Your business is running along smoothly and it is beginning to expand. Orders are up, goodwill is increasing and the workforce has grown. At this point you don’t recognise the business that you started a short while ago, and your business plan has proved a success.
But this success is not an excuse to sit back and rest on your laurels. You have to consider the effects of the expansion on your business.
You have more employees, you have an increasing number of intellectual property rights to protect and you have to cope with an increase in work in progress. Is the business infrastructure suitable and are your legal documents sufficient to cope with this growth?
Some of the key areas you may need to consider are:
- Employment – do you need to revise your standard employment contract? Are your staff handbook and employment procedures adequate? Are there any possible TUPE implications for new contracts acquired from a competitor? Have you facilitated access to a stakeholder pension scheme to your employees?
- Intellectual Property Rights (IPR) – have you registered the business brand as a trade mark? Do you own the rights to your website? Are confidentiality agreements in place for large contract tenders? Do you use materials in your business that have been created by others?
- Litigation – do you have any claims against your business? Are you making any claims against suppliers? Are any clients late on making their payments and require debt collection actions?
- Management matters – do you have the necessary steps in place to protect the business should a key manager be unavailable through absence, ill health or death? It may be suitable to put in place life insurance policies and powers of attorney to minimise business disruption. Are your existing restrictive covenants applying to key managers still sufficient?
- Property – does the business need to relocate to be able to satisfy projected sales? Will the existing lease/licence allow the business to vacate its existing premises?
- Business activity – are existing agreements still suitable for the operation of your business? Is there a need for the business to engage agents and distributors? Is the business operating internationally and do the terms in contracts reflect this?
- Further investment – the business may need a capital injection to aid expansion and to meet business demands. See Further investment for more details.

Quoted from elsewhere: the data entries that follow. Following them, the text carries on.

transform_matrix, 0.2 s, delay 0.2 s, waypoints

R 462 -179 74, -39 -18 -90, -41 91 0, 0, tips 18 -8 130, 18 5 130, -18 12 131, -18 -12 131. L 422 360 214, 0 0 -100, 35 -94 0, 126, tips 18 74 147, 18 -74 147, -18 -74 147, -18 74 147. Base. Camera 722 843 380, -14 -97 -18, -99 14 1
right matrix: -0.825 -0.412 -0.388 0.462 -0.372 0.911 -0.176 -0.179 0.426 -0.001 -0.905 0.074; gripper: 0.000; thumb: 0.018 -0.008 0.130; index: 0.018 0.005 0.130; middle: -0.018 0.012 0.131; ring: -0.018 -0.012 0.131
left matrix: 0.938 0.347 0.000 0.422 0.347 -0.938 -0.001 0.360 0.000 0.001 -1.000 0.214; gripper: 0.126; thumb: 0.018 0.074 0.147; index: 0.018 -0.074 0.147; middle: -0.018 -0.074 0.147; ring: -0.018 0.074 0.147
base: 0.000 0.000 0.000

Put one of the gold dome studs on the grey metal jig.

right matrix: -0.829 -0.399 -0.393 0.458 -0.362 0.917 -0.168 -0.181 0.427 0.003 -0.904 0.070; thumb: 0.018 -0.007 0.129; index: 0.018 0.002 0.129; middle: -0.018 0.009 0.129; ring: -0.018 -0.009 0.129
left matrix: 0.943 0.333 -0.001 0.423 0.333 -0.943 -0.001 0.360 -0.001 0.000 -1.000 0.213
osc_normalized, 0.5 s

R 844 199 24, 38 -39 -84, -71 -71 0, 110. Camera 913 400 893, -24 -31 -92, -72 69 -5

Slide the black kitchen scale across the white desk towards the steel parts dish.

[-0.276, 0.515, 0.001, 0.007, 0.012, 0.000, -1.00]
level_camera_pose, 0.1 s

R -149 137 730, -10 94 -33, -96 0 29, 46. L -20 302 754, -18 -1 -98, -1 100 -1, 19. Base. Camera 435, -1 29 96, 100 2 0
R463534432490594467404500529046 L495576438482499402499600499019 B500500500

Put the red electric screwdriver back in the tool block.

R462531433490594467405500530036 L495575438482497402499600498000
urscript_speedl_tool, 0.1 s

The review and management of internal procedures can help with many of these issues. In particular, good credit control mechanics may help your business avoid the need for debt collection (for example, monies in advance of delivery of goods or services). However, some of these matters will require external guidance and you need to make sure that you have a clear picture of the direction of the business to help you achieve effective advice that remains relevant for the future.